There are many available optimization strategies—with only a few referenced here.
- One option is to use the Query History feature in Snowsight to analyze execution times and warehouse load.
- You can also run an example query, such as the Top n longest-running queries to view the performance of queries over a designated timeframe.
- Consider using the Search Optimization Service to improve performance on certain query types.
- Consider using dynamic tables. When you need to transform data within your pipeline, a dynamic table can be a cost-effective option that also improves query performance. Unlike materialized views, dynamic tables can be based on complex queries, such as joins.
- Use query tags to map business costs to cloud spend, allowing you to track per-unit costs in Snowflake and aggregate query costs based on individual business units or services.

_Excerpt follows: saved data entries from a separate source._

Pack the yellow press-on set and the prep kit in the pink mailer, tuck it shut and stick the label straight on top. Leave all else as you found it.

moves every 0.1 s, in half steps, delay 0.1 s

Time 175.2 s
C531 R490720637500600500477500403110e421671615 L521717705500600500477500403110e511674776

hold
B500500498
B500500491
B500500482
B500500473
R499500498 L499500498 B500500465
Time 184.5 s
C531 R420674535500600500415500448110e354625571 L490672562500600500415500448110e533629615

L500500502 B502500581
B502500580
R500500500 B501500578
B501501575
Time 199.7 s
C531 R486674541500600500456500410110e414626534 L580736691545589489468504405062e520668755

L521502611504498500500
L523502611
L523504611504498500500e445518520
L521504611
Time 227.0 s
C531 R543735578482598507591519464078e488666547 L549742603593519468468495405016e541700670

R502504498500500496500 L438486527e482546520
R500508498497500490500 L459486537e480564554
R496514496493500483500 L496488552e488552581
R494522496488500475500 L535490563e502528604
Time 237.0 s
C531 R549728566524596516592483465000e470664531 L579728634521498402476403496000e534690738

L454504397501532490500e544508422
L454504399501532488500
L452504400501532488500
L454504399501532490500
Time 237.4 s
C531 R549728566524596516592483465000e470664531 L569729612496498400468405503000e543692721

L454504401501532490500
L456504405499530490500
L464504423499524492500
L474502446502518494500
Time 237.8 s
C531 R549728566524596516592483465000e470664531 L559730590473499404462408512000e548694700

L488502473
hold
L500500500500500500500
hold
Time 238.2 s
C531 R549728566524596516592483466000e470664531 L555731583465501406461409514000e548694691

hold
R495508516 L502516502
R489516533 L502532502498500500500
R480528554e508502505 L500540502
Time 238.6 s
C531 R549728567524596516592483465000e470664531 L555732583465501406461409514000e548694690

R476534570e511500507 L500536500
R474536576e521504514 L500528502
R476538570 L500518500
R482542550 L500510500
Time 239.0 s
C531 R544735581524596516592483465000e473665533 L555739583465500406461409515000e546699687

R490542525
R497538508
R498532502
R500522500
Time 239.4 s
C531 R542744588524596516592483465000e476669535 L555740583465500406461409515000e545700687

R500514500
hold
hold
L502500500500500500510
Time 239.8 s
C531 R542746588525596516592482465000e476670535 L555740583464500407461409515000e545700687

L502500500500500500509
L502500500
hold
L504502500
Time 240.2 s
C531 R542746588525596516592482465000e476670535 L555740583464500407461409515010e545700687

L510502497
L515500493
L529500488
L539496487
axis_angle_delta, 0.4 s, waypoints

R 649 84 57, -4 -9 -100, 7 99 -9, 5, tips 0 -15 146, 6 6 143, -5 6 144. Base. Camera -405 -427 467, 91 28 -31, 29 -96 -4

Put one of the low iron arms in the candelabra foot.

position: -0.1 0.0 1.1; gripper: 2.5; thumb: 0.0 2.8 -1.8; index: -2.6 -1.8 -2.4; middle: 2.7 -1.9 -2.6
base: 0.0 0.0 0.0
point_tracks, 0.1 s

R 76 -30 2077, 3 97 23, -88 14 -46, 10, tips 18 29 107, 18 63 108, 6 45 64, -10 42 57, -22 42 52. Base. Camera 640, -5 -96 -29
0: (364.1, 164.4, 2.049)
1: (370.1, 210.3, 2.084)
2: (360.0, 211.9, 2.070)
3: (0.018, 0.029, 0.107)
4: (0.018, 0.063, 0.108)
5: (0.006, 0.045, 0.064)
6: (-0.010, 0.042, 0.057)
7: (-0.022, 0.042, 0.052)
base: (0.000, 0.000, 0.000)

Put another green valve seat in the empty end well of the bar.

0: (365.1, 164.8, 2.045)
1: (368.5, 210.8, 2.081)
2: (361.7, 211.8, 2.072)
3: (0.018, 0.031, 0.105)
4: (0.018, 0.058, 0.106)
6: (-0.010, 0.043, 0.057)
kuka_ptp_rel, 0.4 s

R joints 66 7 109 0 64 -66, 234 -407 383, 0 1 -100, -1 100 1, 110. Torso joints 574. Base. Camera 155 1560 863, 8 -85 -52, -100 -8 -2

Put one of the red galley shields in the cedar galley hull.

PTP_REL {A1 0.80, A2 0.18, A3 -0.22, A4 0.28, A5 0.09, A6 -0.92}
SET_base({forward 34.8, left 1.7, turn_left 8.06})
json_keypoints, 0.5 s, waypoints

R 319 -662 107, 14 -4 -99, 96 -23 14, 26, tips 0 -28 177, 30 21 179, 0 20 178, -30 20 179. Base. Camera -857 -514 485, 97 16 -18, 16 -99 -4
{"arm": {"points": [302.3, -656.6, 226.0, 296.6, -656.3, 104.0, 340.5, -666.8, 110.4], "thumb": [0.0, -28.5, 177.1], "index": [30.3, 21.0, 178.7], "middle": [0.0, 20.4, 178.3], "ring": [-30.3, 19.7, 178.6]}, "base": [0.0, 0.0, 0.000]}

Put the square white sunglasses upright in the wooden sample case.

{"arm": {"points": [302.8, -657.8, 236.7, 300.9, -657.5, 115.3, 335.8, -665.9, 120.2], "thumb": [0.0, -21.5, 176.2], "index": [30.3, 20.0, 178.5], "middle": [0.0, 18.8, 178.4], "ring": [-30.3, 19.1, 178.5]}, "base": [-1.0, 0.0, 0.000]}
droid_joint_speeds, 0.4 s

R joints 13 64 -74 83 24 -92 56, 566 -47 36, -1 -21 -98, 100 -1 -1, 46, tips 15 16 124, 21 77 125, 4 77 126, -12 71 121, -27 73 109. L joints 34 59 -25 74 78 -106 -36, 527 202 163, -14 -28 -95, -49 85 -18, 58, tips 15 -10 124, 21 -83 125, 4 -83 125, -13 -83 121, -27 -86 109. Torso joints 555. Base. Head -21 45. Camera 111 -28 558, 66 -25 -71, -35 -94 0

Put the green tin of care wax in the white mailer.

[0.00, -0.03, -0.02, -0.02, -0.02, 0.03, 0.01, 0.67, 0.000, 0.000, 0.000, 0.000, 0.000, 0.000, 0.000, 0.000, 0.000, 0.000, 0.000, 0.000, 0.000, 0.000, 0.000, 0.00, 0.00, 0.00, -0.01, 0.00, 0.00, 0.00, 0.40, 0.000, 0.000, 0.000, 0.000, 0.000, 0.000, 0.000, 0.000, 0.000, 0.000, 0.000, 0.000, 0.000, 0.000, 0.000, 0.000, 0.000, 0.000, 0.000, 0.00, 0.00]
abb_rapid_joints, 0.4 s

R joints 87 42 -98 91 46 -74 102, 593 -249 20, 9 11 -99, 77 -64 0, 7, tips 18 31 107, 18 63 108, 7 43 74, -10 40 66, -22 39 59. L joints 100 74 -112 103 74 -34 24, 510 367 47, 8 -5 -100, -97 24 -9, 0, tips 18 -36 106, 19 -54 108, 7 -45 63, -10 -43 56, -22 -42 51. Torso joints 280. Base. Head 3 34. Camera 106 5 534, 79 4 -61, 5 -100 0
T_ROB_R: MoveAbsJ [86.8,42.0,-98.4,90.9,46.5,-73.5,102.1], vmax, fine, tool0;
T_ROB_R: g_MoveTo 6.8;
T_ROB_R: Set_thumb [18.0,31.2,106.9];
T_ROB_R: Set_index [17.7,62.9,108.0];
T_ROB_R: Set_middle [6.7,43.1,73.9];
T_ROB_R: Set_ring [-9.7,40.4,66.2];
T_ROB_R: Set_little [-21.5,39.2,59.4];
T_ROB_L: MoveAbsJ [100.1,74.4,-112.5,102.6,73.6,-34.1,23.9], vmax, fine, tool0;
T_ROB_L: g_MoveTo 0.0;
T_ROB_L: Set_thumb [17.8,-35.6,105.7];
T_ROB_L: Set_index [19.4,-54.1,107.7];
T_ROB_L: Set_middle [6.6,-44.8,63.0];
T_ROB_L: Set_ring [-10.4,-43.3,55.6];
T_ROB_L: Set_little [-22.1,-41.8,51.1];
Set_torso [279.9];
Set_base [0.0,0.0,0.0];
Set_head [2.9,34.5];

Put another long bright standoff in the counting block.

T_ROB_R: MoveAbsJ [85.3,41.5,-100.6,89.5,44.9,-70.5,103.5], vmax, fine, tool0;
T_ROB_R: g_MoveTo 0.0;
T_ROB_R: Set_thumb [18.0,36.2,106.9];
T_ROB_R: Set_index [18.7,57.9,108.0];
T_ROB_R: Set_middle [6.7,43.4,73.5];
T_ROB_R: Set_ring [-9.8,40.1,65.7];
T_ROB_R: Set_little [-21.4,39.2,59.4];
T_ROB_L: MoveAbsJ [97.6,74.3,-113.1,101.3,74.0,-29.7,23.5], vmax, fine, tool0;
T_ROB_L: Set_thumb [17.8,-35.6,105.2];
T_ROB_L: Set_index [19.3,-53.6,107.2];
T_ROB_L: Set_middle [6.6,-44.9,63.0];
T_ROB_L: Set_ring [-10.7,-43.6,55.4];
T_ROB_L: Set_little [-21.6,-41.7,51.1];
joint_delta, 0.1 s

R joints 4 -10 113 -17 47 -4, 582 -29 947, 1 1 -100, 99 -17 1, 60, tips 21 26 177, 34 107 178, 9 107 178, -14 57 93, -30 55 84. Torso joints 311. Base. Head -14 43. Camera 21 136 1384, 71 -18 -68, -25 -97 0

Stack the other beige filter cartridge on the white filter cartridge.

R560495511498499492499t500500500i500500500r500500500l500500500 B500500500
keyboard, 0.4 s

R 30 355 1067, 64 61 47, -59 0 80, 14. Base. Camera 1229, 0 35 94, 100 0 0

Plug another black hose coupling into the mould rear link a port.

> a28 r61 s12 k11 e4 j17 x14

- You can review incurred Cloud Services costs and consider ways to reduce these costs, such as selectively cloning your databases for development, ETL, or backup rather than creating full clones.
In addition, consider using various cost optimization tools to gain insights into the categories that are driving costs, such as storage and compute. These tools can help you make informed decisions on cost-effective strategies and enhance the overall efficiency of your data warehouse.
The example below from the Vantage console illustrates the breakdown of accrued weekly costs. The data is grouped by categories, like Storage and Materialized Views. These analytics can empower you to make data-driven decisions and find the right balance between performance and cost-effectiveness in your Snowflake environment.
Views are valuable tools for streamlining data analysis as well as increasing data security. While materialized views can significantly boost query performance, they come with some potentially hefty cost implications. Therefore, it’s essential to carefully consider your specific use case. Striking the right balance between cost and performance is crucial. By leveraging Snowflake’s cost analysis features as well as other cost optimization tools, you can make informed decisions to ensure your data warehouse operates both efficiently and cost-effectively.